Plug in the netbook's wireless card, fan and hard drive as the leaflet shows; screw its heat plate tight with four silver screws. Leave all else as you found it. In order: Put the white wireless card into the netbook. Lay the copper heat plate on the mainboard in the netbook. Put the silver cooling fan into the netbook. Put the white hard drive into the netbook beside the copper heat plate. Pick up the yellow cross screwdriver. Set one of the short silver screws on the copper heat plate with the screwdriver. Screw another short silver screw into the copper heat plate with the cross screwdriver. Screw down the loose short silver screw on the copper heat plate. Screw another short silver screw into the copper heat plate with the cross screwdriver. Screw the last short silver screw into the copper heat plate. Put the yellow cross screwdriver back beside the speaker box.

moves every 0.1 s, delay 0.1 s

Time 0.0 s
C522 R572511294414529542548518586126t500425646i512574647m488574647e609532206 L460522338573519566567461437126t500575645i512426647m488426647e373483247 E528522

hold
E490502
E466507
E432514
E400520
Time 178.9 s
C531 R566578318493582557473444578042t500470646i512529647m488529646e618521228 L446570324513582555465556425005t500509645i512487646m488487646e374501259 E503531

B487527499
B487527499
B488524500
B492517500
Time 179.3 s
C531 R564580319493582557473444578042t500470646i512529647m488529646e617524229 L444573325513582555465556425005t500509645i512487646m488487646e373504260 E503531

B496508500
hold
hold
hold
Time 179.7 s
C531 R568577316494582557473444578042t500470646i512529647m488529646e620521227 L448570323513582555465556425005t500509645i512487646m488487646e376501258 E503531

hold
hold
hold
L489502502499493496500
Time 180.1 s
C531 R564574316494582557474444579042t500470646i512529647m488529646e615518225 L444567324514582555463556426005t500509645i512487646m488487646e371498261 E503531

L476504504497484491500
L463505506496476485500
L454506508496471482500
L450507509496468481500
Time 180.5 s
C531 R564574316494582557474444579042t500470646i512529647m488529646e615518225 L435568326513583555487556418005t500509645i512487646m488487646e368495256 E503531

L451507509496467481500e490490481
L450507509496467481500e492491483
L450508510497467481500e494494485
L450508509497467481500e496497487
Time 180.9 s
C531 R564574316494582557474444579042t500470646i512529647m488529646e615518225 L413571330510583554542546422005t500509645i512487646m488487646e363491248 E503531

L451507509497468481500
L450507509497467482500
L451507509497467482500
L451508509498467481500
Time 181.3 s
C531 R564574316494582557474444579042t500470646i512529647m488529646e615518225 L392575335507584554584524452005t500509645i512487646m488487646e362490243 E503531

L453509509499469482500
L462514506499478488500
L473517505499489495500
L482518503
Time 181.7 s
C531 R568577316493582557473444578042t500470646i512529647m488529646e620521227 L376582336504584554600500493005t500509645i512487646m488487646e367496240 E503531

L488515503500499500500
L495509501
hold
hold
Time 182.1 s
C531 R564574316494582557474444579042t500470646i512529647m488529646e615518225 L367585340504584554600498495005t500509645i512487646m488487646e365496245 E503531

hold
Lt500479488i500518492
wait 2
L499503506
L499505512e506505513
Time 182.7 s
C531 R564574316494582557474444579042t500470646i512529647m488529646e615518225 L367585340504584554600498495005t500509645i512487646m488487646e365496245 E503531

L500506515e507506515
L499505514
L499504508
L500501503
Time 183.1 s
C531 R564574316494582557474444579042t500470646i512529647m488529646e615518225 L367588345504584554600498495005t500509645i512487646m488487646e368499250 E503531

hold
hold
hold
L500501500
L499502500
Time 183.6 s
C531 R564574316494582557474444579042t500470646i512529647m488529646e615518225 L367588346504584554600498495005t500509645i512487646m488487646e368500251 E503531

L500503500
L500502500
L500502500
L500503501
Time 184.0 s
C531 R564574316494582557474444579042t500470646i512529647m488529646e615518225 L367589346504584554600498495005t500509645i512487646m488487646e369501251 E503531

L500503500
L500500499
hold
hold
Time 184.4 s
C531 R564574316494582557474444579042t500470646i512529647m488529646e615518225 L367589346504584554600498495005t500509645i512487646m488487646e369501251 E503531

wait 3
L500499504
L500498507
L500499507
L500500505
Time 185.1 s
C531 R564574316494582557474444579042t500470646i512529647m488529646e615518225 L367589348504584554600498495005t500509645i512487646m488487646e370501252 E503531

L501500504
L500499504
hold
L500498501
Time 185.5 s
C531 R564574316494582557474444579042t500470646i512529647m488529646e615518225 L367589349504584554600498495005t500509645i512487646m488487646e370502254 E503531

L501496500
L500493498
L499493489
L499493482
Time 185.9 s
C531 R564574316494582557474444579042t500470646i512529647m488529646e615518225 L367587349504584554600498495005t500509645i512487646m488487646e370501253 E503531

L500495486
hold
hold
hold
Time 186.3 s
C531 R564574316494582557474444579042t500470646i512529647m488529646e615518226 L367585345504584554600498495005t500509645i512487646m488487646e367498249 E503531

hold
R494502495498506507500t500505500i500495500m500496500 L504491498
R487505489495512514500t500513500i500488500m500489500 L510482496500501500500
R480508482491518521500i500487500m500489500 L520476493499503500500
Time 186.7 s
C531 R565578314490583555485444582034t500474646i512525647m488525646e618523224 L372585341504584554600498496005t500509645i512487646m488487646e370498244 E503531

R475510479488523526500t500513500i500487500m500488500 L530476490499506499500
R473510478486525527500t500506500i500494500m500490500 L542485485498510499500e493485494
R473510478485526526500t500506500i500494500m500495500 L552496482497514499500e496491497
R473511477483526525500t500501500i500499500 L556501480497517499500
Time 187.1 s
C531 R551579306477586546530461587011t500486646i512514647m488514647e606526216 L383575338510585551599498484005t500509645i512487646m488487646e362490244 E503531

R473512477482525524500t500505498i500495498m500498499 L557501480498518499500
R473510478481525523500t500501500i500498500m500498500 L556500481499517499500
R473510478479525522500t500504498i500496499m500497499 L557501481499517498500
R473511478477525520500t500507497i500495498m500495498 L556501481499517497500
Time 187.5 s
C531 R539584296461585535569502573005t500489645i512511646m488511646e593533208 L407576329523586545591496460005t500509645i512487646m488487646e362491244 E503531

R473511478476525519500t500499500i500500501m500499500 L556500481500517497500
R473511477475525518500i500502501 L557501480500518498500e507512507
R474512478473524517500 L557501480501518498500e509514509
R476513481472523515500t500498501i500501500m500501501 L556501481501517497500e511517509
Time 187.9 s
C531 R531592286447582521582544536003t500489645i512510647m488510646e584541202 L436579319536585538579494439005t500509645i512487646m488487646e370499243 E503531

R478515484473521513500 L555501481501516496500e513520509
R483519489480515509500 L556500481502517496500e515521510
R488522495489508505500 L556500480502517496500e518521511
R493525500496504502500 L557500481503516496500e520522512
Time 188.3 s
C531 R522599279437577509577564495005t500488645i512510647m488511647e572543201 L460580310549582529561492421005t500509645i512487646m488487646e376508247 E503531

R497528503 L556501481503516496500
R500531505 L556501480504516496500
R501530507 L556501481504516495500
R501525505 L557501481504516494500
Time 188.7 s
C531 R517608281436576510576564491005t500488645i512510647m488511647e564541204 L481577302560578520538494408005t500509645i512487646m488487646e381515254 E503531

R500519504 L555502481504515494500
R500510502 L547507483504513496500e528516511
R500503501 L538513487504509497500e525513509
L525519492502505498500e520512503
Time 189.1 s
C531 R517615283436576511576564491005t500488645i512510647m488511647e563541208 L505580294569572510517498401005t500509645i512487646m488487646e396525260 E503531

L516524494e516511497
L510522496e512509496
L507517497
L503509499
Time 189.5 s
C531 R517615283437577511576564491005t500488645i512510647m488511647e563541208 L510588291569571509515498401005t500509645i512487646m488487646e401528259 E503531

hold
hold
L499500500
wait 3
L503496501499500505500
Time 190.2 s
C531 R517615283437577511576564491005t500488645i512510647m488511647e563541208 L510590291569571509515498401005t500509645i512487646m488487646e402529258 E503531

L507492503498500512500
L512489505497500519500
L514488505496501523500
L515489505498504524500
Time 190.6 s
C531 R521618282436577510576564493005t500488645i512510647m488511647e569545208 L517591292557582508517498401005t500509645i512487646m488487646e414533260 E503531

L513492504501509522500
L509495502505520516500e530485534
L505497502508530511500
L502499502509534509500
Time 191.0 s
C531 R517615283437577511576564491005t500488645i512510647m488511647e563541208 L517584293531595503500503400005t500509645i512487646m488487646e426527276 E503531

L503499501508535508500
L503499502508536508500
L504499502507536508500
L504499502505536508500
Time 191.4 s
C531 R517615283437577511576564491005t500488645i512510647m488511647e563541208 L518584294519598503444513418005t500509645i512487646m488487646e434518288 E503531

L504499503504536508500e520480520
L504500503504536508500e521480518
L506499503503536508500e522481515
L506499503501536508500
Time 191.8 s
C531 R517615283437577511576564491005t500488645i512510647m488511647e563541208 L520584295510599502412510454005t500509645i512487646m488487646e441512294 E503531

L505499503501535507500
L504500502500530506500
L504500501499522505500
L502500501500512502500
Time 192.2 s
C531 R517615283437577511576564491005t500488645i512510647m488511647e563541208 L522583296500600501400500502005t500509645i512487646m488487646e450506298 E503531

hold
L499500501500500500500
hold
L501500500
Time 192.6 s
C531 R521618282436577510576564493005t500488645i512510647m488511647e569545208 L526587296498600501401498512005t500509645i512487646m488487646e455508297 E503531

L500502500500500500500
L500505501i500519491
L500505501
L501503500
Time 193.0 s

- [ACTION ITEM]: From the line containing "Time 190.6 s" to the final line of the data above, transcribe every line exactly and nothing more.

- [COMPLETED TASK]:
Time 190.6 s
C531 R521618282436577510576564493005t500488645i512510647m488511647e569545208 L517591292557582508517498401005t500509645i512487646m488487646e414533260 E503531

L513492504501509522500
L509495502505520516500e530485534
L505497502508530511500
L502499502509534509500
Time 191.0 s
C531 R517615283437577511576564491005t500488645i512510647m488511647e563541208 L517584293531595503500503400005t500509645i512487646m488487646e426527276 E503531

L503499501508535508500
L503499502508536508500
L504499502507536508500
L504499502505536508500
Time 191.4 s
C531 R517615283437577511576564491005t500488645i512510647m488511647e563541208 L518584294519598503444513418005t500509645i512487646m488487646e434518288 E503531

L504499503504536508500e520480520
L504500503504536508500e521480518
L506499503503536508500e522481515
L506499503501536508500
Time 191.8 s
C531 R517615283437577511576564491005t500488645i512510647m488511647e563541208 L520584295510599502412510454005t500509645i512487646m488487646e441512294 E503531

L505499503501535507500
L504500502500530506500
L504500501499522505500
L502500501500512502500
Time 192.2 s
C531 R517615283437577511576564491005t500488645i512510647m488511647e563541208 L522583296500600501400500502005t500509645i512487646m488487646e450506298 E503531

hold
L499500501500500500500
hold
L501500500
Time 192.6 s
C531 R521618282436577510576564493005t500488645i512510647m488511647e569545208 L526587296498600501401498512005t500509645i512487646m488487646e455508297 E503531

L500502500500500500500
L500505501i500519491
L500505501
L501503500
Time 193.0 s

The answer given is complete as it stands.